I have seen that happen on a Clariion when i set the failover mode to 4 and went back and it had chaged to 1. Have your run the relvant commands on your vmware hosts to change to ALUA also ?
here is a link to a guy who had a similar issue and all the commands etc he had to run to change vmware to use ALUA, or you could use powerpath to look after all the path management for you
anyway have a read of the above it may help you out
I had the ALUA working fine on both the VNX and VMWare side. I had actaully seen the site you mentioned when I was doing the research to configure ALUA.
I just can't figure out why adding an additional WWN to the host record on the VNX would reset it's mode back to 1. I would think once it's set for the host, it should stay, no matter what HBA/WWN changes you make.
I'm just trying to find out if it's a bug (or "undocumented feature"), or if there's an intentional reason to reset it back.
This might be related to what you're experiencing:
The following is a Primus(R) eServer solution:
Solution Class: 3.X Compatibility
Goal Why is the failover mode on the array changing for 4 (ALUA) to 1 after an Storage Processor reboot or an NDU?
Fact Product: CLARiiON CX4 Series
Fact EMC Firmware: FLARE Release 30
Fact Product: VMware ESX Server 4.0
Fact Product: VMware ESX Server 4.1
[NOT] FactThis statement does not apply: Product: VMware ESX Server 5.x
Symptom After a storage processor reboot (either because of a non-disruptive upgrade [NDU] or other reboot event), the failover mode for the ESX 4.x hosts changed from 4 (ALUA) to 1 on all host initiators.

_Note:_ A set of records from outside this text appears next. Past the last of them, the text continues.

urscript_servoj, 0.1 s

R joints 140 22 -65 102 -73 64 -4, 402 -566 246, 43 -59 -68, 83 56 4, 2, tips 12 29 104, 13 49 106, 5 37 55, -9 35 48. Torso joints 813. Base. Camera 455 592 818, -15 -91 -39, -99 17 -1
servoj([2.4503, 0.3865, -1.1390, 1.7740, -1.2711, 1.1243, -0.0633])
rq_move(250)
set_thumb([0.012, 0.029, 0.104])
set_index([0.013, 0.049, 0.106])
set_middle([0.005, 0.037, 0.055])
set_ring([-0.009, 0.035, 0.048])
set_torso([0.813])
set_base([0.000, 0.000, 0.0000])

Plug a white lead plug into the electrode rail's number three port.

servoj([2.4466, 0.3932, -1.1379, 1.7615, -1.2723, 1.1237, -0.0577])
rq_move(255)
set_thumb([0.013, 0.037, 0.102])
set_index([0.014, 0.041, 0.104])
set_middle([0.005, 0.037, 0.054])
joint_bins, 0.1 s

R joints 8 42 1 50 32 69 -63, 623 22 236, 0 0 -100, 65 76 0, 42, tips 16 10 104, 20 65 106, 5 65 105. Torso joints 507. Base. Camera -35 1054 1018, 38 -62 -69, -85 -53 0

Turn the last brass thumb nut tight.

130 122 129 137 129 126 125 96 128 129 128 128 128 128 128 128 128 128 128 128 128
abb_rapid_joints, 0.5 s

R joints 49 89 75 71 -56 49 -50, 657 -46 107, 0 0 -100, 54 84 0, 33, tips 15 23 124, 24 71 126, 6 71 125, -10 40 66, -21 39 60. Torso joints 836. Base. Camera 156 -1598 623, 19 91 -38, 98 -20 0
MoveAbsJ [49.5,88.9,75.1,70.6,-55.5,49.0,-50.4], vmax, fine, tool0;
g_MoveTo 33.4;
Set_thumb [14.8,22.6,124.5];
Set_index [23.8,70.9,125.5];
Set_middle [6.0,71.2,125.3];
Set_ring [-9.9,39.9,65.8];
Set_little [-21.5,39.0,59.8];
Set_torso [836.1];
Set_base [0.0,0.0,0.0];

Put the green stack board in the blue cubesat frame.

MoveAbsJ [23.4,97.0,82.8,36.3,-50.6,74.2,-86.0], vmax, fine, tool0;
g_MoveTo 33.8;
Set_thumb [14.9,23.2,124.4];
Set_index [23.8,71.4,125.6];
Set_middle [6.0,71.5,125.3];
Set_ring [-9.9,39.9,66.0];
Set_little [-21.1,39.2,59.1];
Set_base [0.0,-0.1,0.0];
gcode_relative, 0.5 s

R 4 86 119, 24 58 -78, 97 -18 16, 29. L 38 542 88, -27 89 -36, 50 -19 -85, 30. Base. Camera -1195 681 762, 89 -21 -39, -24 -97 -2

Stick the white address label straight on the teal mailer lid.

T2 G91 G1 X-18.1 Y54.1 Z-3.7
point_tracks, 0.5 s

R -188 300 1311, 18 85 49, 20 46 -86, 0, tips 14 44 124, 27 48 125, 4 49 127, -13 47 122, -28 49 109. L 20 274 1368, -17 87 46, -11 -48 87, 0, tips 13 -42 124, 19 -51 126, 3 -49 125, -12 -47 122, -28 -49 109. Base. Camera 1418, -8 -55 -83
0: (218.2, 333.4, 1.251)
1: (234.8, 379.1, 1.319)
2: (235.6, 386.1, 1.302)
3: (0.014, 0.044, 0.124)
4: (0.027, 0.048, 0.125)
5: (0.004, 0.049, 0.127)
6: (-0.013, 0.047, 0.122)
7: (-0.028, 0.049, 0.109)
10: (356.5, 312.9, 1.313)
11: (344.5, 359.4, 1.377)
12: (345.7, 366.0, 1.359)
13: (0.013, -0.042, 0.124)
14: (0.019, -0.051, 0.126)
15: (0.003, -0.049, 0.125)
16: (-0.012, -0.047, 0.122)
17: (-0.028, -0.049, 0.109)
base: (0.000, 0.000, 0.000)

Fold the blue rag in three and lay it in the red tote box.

Cause On this particular array, for each Storage Group a Host LUN Zero was not configured. This allowed the array to present to the host a "LUNZ." All host initiators had been configured to failover mode 4 (ALUA). When the storage processor rebooted due to a non-disruptive upgrade (NDU), when the connection was reestablished, the ESX host saw the LUNZ as an active/passive device and sent a command to the array to set the failover mode to 1. This changed all the failover mode settings for all the LUNs in the Storage Group and since the Failover Policy on the host was set to FIXED, when one SP was rebooting, it lost access to the LUNs.
Fix VMware will fix this issue in an upcoming patch for ESX 4.0 and 4.1. ESX 5.x does not have this issue.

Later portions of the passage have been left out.